Now she glowered at the teacup. “Nothing.”

She was lying again, though he had to allow her the fiction. She alone knew the worst of the specifics, but it was common knowledge she hadn’t been on a horse for years.

“Tell me about your accident.”

She glanced up. “You aren’t going to taunt me by snatching away the invitation to hack out, dangling it just out of my reach, pretending it’s a matter of indifference to you?”

It was Deene’s turn to glower, for she’d just listed his best tactics when sparring with her. “Would that help?”

She sat back. “Sometimes it has helped. When you had me drive home from the park… I hadn’t even taken the reins in years, Lucas. To find myself driving a team right in the middle of Town put me quite at sixes and sevens.”

This was not an admission; it was a confidence. A puzzle she was sharing with him and only him, as intimate as a kiss and in its own way even more exquisite.

“I have faith in you, Eve Windham. You were a bruising rider, a thoroughgoing equestrienne in the making. I’d like to see you on a horse again, if that would make you happy.”

She did not beam a dazzling smile at him, which was the intended effect of such a pretty speech. She instead looked like—God help them both—she might tear up and start bawling right here on the sunny, sheltered back terrace of his country retreat.

This would necessitate that he comfort her, which might not be a bad thing if he’d had the first clue how to go about it.

“Beg pardon, my lord.”

Aelfreth Green stood, cap in hand, at the edge of the terrace.

“Aelfreth?” The lads had been as smitten with Eve as the damned stallion. Aelfreth would not have intruded on the lady’s meal for anything less than fire, loose horses, or other acts of God.

“Sorry to interrupt, milady, your lordship, but Bannister says you’d best come.”

Foreboding congealed in Deene’s chest. “Eve, you’ll excuse me?”

“Of course.”

He rose, visions of Willy cast in his stall, with bowed tendons and incipient colic befalling the horse.

“It’s Franny, your lordship,” Aelfreth muttered as they strode away. “She’s not passing the foal.”

Behind him, Deene heard a chair scrape back.

“Come along, Lucas.” Eve seized his arm and started towing him forward. “If it’s a foaling gone sour, there’s no time to waste.”

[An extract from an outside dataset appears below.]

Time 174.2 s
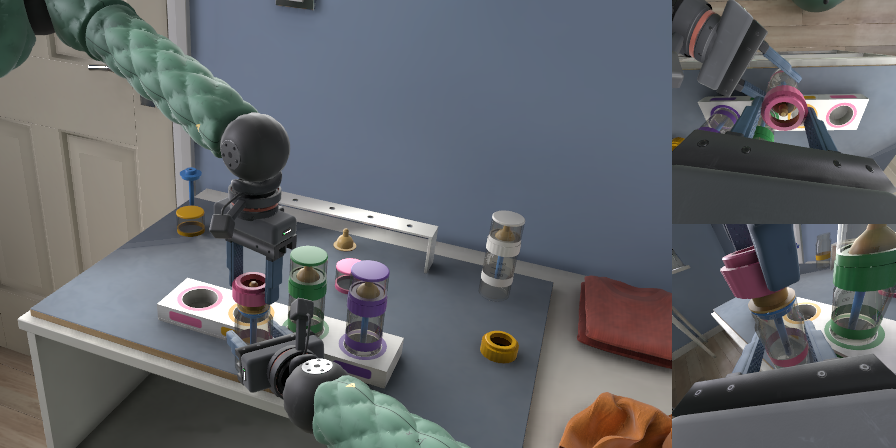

He extricated his arm from her grip. “Eve, it isn’t in the least proper for you to be in the vicinity when a mare’s giving birth.”

“Hang proper. I’ve assisted at foalings before. We raise plenty of horses at Morelands, you know, and just because I no longer ride or drive or… any of that, doesn’t mean we have time to argue.”

She was right, blast her. An animal that historically gave birth where all manner of predators could interfere developed the ability to get the process over with quickly—and did not develop any ability to deal with protracted labor.